Мясная муха, стр. 54

Они стоят друг напротив друга в разных концах гостиной.

— Трудно представить тебя одетой, как проститутка, и спорящей с каким-то пьяным мужиком, — продолжает Берген. — Плохая работа, Люси.

— Я совершила ошибку.

— Да уж.

— Мне нужно было вернуться за полицейской дубинкой, — говорит Люси.

— Кто из вас нажал на курок?

Этот вопрос приводит Люси в ужас.

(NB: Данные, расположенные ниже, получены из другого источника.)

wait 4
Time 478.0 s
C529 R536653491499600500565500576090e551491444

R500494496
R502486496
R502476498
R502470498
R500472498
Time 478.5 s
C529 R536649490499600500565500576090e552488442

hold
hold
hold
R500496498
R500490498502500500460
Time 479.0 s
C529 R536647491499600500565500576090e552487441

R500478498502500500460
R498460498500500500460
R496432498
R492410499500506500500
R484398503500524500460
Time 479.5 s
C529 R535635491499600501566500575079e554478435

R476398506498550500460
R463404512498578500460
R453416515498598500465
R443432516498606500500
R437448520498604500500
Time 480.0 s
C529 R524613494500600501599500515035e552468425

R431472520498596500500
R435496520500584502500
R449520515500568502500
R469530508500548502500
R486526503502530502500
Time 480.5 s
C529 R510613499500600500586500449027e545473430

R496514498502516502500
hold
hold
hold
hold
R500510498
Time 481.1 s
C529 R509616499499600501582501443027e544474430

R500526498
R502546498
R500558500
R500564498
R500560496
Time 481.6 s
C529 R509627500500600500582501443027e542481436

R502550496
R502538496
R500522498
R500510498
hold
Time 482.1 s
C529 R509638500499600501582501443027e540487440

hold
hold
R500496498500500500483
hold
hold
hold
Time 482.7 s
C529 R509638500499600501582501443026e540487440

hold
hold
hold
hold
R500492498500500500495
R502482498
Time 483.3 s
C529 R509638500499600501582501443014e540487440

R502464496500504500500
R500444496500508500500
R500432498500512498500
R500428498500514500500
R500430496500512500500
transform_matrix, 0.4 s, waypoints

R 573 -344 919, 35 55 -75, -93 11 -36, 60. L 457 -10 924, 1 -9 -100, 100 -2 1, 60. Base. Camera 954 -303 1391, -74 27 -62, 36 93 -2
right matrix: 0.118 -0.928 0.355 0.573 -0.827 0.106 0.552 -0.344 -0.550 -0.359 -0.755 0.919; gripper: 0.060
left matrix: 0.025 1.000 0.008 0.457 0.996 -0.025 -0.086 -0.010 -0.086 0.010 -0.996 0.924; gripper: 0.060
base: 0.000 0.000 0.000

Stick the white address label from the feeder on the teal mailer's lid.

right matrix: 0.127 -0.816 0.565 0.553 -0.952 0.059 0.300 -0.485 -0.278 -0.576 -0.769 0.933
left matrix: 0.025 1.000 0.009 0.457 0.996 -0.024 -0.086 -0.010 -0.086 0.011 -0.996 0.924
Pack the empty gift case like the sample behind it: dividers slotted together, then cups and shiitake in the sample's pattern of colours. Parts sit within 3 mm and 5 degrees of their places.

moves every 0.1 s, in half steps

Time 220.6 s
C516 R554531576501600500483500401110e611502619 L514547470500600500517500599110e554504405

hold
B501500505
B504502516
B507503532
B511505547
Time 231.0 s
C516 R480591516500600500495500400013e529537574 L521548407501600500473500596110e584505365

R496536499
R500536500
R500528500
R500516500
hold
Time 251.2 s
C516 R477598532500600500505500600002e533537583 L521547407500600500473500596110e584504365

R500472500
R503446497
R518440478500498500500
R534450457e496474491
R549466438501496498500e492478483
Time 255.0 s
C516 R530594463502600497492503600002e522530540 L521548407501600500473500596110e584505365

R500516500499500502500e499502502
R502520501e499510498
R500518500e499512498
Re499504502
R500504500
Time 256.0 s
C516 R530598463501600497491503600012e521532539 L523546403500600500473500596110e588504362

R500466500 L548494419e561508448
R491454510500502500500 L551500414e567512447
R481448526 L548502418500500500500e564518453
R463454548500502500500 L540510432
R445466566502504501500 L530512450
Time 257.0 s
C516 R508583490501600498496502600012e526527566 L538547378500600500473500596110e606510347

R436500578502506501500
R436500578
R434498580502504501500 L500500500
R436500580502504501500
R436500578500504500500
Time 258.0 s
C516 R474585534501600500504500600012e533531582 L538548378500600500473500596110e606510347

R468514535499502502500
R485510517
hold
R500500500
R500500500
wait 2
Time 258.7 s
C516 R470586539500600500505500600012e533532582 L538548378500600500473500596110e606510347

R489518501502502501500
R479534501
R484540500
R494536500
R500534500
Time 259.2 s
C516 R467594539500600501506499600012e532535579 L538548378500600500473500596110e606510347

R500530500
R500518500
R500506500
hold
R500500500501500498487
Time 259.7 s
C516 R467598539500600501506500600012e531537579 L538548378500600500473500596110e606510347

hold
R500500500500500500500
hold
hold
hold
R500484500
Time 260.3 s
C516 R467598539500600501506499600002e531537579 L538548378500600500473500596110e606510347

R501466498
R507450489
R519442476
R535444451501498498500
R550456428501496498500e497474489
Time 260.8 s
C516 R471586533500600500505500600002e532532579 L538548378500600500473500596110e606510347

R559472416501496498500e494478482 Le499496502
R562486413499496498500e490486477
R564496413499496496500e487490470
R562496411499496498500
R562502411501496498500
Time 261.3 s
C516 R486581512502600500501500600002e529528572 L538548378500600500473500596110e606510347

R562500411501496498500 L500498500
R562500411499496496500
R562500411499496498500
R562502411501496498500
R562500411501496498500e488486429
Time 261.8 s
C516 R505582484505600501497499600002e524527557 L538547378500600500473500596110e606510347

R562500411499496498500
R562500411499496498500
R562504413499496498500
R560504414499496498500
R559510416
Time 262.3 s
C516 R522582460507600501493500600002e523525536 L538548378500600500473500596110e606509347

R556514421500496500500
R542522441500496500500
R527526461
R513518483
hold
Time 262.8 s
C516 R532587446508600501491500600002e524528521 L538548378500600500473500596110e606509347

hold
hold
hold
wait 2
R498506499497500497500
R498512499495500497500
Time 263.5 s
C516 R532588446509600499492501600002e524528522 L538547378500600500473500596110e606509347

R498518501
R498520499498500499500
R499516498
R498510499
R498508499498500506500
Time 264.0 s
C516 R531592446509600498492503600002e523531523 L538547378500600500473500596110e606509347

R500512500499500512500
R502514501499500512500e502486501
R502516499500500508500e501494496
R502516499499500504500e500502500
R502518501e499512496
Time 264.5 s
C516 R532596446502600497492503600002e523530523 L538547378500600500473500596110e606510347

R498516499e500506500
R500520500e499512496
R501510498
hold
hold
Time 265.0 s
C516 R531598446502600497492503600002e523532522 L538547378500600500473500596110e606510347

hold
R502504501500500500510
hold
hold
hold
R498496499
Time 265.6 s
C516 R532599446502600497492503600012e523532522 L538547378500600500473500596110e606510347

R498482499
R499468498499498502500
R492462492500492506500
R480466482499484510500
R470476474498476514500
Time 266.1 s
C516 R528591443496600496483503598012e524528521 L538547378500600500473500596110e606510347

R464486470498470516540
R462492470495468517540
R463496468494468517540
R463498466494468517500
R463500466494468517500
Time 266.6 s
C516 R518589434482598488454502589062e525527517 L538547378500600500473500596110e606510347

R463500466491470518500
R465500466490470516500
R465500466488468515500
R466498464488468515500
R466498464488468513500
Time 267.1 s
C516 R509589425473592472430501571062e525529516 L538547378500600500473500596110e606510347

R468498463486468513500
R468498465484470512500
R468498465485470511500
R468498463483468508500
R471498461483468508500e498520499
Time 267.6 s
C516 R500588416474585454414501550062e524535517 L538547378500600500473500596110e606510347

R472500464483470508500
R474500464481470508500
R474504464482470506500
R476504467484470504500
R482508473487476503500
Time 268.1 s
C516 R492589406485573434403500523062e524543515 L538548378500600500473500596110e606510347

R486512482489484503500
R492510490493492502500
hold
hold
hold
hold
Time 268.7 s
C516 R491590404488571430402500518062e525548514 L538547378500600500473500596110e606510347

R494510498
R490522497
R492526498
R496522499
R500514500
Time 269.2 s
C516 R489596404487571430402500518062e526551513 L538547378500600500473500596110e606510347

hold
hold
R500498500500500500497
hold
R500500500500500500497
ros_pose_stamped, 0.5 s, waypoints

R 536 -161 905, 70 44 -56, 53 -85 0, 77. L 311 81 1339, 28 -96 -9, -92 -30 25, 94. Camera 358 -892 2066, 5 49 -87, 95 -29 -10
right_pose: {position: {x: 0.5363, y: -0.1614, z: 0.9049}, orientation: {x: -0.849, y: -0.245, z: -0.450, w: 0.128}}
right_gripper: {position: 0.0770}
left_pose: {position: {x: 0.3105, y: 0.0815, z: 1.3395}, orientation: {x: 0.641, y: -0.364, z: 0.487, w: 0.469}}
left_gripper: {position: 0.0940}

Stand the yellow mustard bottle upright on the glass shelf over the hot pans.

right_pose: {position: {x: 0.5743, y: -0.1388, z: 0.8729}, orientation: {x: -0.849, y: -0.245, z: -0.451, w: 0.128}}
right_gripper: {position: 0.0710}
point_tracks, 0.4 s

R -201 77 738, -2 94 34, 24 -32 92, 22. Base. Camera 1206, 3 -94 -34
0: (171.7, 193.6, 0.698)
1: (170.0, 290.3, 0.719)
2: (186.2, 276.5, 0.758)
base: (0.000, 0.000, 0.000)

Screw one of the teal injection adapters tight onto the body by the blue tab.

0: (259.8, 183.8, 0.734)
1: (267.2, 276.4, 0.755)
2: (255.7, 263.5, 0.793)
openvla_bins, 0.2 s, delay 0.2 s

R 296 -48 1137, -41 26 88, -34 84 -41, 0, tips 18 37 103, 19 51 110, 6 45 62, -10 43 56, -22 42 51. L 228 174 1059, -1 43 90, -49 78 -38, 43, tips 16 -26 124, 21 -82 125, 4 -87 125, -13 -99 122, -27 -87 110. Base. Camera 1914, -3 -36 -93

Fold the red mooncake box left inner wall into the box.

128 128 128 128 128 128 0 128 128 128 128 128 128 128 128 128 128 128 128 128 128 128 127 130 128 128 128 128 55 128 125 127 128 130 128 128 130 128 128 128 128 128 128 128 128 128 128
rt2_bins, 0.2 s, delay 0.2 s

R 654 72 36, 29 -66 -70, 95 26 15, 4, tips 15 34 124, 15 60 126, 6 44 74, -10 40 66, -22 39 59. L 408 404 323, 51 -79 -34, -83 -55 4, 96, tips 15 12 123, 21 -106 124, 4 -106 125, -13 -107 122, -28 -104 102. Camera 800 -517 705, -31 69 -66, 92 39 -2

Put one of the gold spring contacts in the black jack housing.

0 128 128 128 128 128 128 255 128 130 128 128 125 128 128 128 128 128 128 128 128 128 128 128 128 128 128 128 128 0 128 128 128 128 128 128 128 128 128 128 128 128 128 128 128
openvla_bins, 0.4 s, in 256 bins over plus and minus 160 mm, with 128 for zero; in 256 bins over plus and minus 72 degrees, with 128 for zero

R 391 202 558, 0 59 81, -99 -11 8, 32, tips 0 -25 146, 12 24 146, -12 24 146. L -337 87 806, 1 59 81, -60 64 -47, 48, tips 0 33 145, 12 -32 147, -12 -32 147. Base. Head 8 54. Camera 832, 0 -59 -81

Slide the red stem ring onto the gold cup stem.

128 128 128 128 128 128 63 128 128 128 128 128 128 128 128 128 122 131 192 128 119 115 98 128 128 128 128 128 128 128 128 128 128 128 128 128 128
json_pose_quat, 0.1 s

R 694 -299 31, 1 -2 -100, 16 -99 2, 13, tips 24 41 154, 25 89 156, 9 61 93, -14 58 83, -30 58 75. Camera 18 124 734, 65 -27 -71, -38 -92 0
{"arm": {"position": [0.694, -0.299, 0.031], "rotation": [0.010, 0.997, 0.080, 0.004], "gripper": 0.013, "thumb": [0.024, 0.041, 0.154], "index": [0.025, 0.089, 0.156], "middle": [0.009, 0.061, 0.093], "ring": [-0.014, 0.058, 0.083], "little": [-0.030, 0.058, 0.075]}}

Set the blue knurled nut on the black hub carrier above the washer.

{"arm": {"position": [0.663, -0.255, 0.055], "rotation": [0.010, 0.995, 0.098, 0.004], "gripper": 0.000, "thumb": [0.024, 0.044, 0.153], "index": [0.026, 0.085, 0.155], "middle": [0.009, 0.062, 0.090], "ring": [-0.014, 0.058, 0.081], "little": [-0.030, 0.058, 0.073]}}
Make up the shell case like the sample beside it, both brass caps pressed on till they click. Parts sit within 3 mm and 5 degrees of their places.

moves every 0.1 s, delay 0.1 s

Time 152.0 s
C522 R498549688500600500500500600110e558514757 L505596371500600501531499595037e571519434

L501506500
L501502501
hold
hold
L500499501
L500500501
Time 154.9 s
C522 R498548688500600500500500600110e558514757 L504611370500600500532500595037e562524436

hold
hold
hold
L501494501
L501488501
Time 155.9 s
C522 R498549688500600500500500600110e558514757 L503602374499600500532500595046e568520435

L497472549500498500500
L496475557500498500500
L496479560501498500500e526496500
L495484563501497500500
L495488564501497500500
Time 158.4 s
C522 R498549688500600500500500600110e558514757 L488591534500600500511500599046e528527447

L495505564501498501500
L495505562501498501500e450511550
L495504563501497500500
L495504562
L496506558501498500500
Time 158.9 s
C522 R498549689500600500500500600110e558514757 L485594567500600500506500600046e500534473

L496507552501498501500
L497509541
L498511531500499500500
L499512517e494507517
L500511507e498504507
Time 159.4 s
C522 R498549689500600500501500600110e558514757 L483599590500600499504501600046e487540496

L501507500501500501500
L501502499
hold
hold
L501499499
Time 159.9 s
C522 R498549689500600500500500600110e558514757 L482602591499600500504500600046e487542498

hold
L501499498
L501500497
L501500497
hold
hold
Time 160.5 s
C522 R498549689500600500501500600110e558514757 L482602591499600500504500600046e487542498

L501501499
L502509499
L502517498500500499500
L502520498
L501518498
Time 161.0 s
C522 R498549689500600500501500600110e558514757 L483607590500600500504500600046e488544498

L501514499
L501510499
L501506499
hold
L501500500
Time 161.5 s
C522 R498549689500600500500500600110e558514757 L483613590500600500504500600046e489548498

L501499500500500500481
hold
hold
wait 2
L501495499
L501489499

Она не хочет вспоминать.

— Рокко хотел убить Марино, собственного отца, — снова повторяет Люси. — Собирался прикончить его, когда Марино поедет на рыбалку. Рокко хотел умереть. Он сам себя убил, что-то вроде того.

Берген выглядывает в окно, стискивает руки.

— Он сам убил себя, что-то вроде того. Вы что-то вроде убили его. Что-то вроде мертв. Что-то вроде лжесвидетельства.

— Так было нужно.

Берген не хочет об этом слышать, но у нее нет выбора.

— Правда, нужно.

Берген молчит.

— Он был в розыске. Он был уже приговорен к смерти. Шандонне нашли бы его, и ему бы не поздоровилось.

— О да, убийство из милосердия, — наконец произносит Берген.

— Это то же самое, что наши солдаты делали в Ираке.

— Убийство ради мира во всем мире, ура!

— Дни Рокко были сочтены.

— Конечно, какая разница, он уже был мертв, Люси.

— Пожалуйста, перестань издеваться.

— Мне что, тебя поздравить? — продолжает Берген. — Ты еще и меня в это втянула, потому что теперь я все знаю. Я. Все. Знаю, — повторяет она, выделяя каждое слово. — С ума сойти! Господи, я сидела тут, — она поворачивается лицом к Люси, — и как дура переводила тебе эти чертовы отчеты. С таким же успехом ты могла заявиться ко мне в офис и признаться в убийстве, а я бы ответила: «Не беспокойся, Люси. Мы все совершаем ошибки», или «Это произошло в Польше, там не моя юрисдикция, поэтому все в порядке», или «Расскажи мне все, если тебе станет от этого легче». Видишь, я с тобой даже не могу быть настоящим окружным прокурором. Когда мы одни, в моей квартире — это не работа, Люси.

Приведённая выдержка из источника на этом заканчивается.